Laryngotracheal stenosis is a narrowing of the upper airway in the larynx, subglottis, or trachea, most commonly caused by idiopathic or traumatic causes. Airway trauma includes prolonged intubation and postintubation and posttracheostomy-related injury,1 with a reported rate of stenosis in these patients ranging from 10% to 22%.2,3 Other causes include neoplastic compression or invasion, and autoimmune disorders.4 Treatment of laryngotracheal stenosis can involve endoscopic treatment with lysis of the stenosis and balloon dilation with various adjuvant medications or treatment. Stenosis which involves the cartilage with external collapse, existing tracheostomy, or failure of endoscopic management may require airway resection procedures such as tracheal or cricotracheal resection.5,6,7

As these open resection procedures involve disruption of the normal musculature and cartilaginous framework of the larynx and trachea, the nearby structures involved with swallowing can be affected, leading to dysphagia and an increased risk of aspiration encountered in the postoperative period.8,9 Longitudinal pharyngeal muscles help to expand and constrict the pharynx during swallowing and can be disrupted during airway resection, as well as pharyngeal constrictors. Other potentially affected muscles include suprahyoid muscles including the digastric, geniohyoid, stylohyoid, and mylohyoid, which are involved in elevating the hyoid during swallowing, as well as opposing infrahyoid muscles such as the omohyoid, sternohyoid and thyrohyoid, functioning to depress the hyoid. Intraoperative laryngeal release techniques often involve sectioning of the suprahyoid and infrahyoid muscles discussed previously and are sometimes necessary to allow a tension-free anastomosis and have been previously described to have an effect on dysphagia.10 Recently, studies have begun to investigate swallowing function as a primary outcome after open airway resection. Lennon et al11 described a series of 38 patients undergoing airway reconstruction procedures (25 patients undergoing tracheal or cricotracheal resection) and found that patients requiring temporary airway stent placement had a significantly longer duration of dysphagia symptoms compared with those without stents. While the effects of certain surgical factors on dysphagia following airway resection have been studied, there remains a lack of information on the individual patient factors that may predispose to postoperative dysphagia symptoms.12,13 Understanding the predictive patient factors for dysphagia is critical to guide appropriate patient selection and adequate counseling of patients on the risks and anticipated recovery following airway resection procedures.

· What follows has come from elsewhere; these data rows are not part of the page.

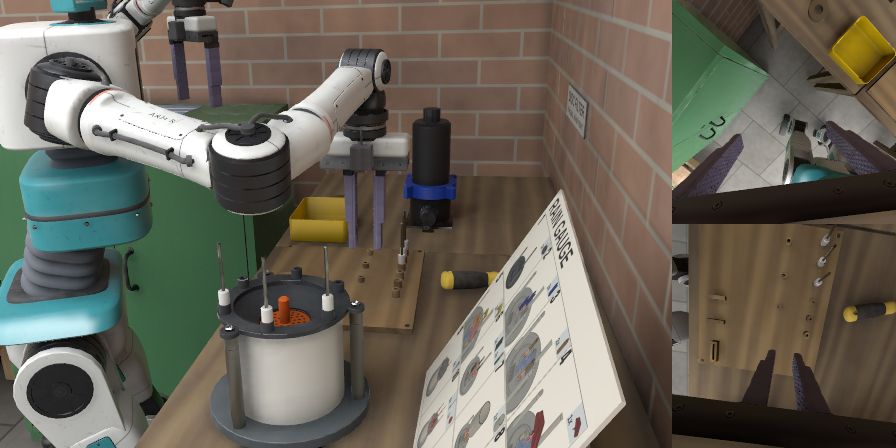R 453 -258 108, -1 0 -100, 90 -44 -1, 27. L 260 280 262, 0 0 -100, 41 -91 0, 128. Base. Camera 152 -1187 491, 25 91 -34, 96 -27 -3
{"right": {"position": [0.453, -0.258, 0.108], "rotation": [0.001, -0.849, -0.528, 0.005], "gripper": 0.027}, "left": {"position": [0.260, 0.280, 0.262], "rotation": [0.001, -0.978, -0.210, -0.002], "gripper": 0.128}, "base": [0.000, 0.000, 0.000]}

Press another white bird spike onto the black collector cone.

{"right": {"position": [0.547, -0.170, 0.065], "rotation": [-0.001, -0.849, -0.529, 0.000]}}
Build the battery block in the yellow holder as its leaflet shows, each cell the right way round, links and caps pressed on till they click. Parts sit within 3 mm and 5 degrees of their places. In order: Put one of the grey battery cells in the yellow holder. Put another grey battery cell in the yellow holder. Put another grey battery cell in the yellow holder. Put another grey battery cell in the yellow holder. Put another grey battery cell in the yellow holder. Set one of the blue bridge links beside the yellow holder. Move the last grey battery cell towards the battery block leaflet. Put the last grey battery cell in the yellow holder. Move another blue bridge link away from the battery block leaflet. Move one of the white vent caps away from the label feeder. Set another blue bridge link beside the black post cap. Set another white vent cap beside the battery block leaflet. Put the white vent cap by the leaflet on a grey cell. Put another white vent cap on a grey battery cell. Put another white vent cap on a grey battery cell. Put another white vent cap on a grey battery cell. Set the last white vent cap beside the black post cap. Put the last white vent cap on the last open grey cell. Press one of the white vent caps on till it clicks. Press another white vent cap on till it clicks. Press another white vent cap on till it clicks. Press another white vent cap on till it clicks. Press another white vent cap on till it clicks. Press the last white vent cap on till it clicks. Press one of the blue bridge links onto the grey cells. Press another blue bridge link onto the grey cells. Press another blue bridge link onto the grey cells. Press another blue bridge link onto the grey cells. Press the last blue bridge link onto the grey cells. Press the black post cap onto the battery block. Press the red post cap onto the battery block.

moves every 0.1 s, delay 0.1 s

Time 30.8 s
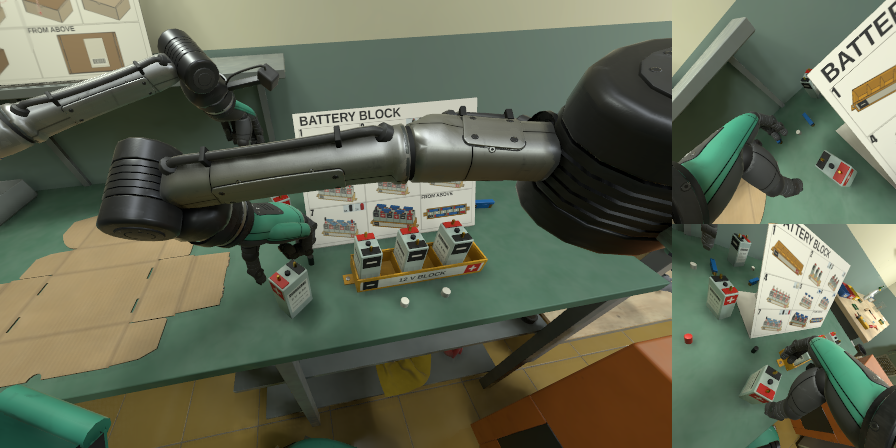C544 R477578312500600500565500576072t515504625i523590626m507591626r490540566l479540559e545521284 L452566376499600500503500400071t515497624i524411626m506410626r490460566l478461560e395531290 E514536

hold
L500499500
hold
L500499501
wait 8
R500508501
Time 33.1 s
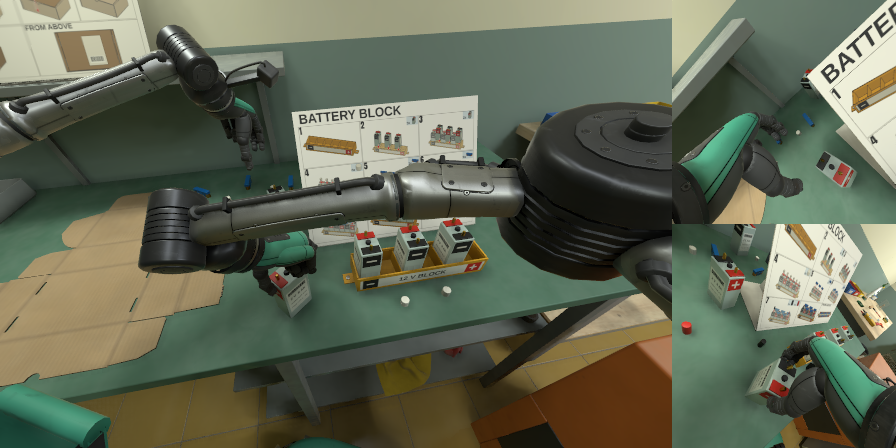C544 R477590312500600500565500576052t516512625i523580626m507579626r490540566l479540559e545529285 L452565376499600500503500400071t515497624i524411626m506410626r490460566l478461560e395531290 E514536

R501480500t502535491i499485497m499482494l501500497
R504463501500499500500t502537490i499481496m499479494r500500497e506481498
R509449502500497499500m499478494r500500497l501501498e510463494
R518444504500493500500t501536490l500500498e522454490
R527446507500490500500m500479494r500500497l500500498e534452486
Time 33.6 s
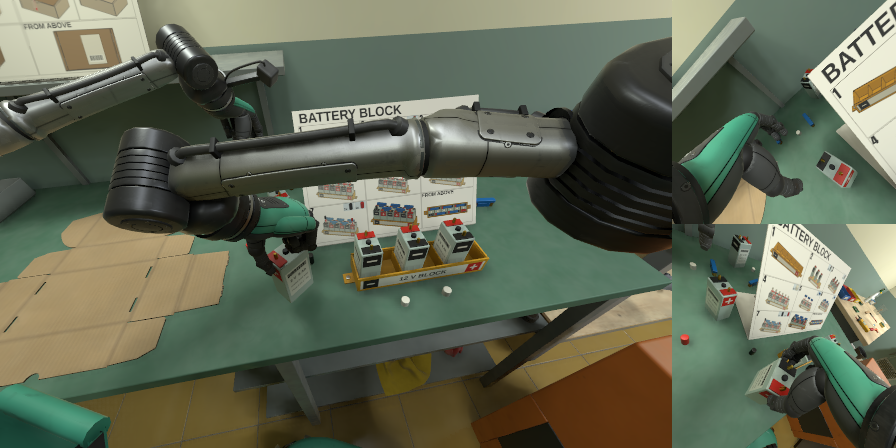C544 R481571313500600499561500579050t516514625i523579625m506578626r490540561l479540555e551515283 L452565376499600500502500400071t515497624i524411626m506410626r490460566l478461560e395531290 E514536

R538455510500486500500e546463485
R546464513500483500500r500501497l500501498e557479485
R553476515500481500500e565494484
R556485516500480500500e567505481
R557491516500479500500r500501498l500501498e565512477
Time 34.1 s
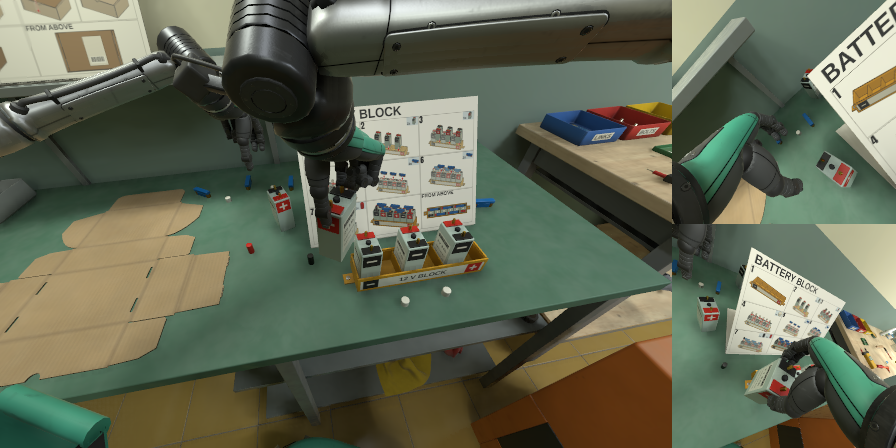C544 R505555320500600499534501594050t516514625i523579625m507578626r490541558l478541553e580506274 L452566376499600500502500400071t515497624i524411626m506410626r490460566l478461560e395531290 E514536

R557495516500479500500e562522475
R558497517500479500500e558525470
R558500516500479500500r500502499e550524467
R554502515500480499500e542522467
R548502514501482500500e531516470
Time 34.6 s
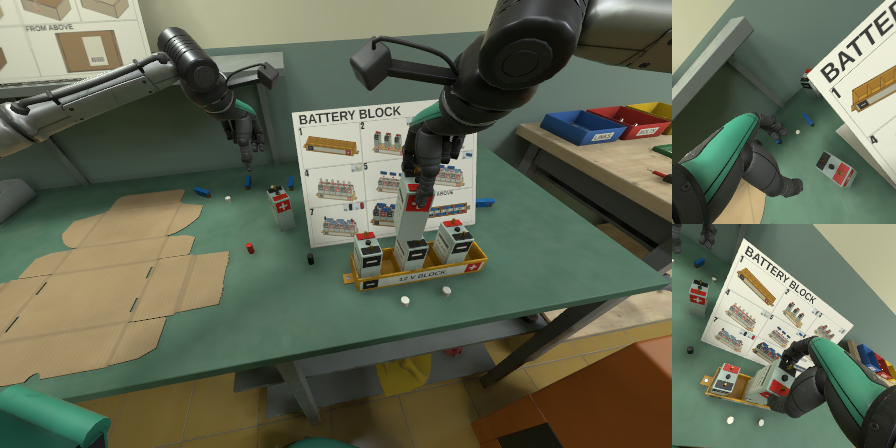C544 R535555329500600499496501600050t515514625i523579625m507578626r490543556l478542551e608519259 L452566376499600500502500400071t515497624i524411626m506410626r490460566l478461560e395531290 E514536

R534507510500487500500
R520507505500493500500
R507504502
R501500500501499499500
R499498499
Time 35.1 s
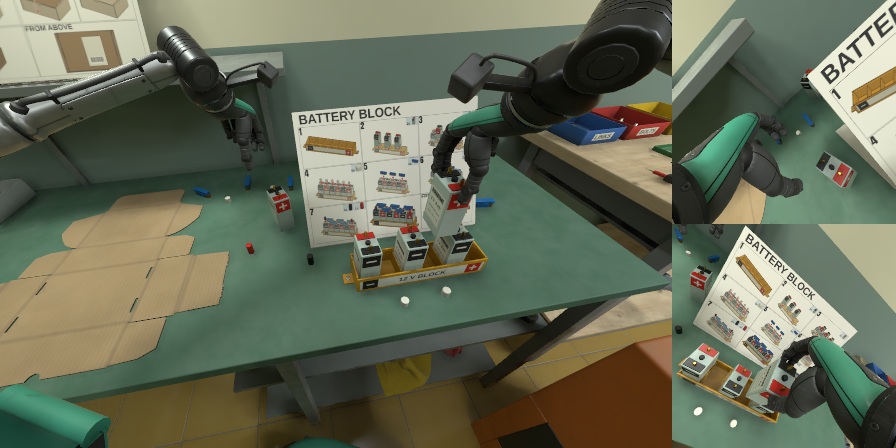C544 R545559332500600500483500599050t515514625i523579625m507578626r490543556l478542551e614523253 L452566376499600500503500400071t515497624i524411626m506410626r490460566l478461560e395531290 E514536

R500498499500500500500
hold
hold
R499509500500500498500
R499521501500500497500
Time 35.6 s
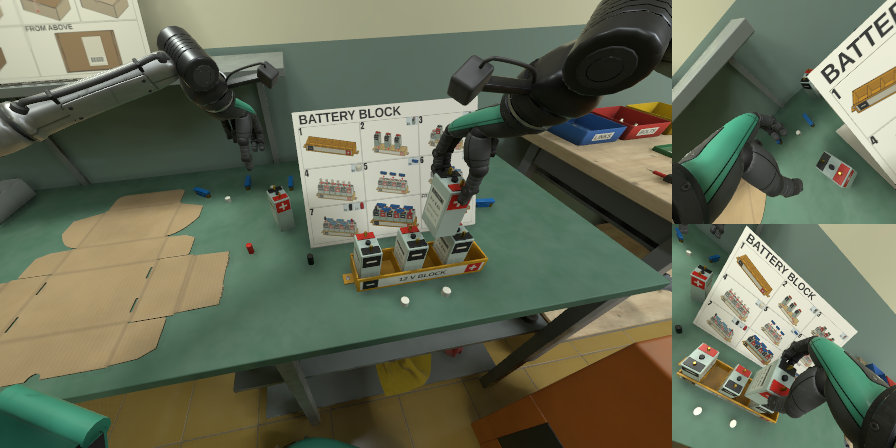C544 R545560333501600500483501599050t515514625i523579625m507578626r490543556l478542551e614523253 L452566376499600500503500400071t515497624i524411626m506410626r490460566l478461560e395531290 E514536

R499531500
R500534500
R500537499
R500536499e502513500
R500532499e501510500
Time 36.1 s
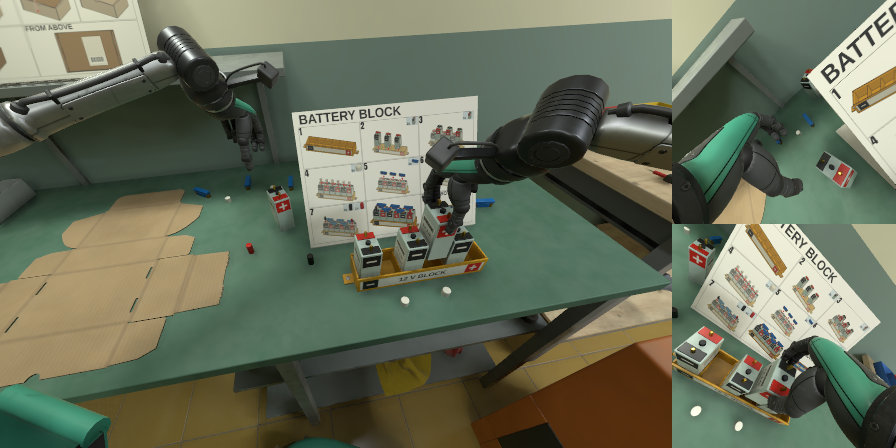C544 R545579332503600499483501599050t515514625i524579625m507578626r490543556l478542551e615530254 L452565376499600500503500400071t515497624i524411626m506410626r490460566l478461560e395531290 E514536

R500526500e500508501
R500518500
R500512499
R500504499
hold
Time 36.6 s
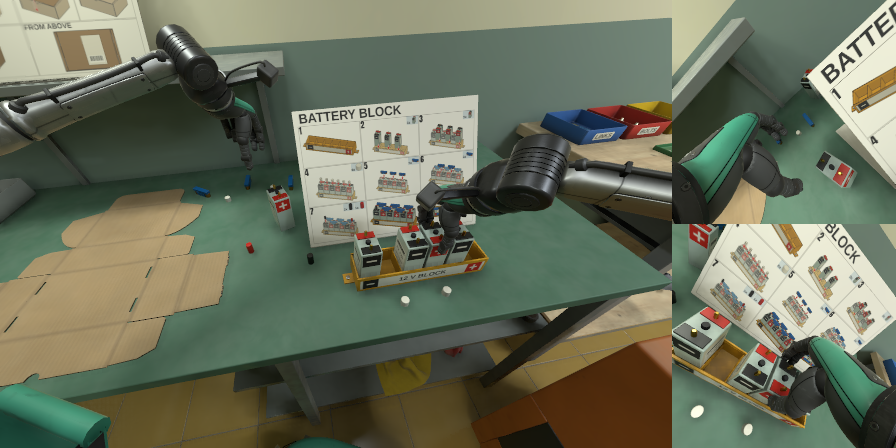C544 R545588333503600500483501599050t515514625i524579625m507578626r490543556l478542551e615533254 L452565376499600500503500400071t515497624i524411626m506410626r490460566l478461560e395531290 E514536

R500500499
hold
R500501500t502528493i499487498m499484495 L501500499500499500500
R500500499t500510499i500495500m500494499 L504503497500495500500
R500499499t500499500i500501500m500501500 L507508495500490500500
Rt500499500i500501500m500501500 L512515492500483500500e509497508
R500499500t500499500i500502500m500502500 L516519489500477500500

The aim of the present study is to evaluate the outcomes of open airway resection on swallowing function in the postoperative period, and to identify patient and surgical factors that may be associated with the development of dysphagia following tracheal or cricotracheal resection in adult patients.

Methods

This retrospective cohort study was approved by the University of Southern California institutional review board. Informed consent was waived because all data were deidentified. A retrospective review of electronic medical records was conducted on consecutive patients who underwent tracheal or cricotracheal resection with subsequent end-to-end anastomosis at LAC+USC (Los Angeles County + University of Southern California) Medical Center and Keck Hospital of USC between February 2014 and May 2021.

Study Population

During the time period specified, all patients who underwent tracheal or cricotracheal resection with end-to-end anastomosis during the study period were eligible for inclusion in the study. Patients with tracheostomy at the time of surgery, as well as patients with stenosis of malignant origin, were eligible for inclusion. Exclusion criteria consisted of patients who underwent laryngotracheoplasty or posterior cricoid split with cartilage grafting.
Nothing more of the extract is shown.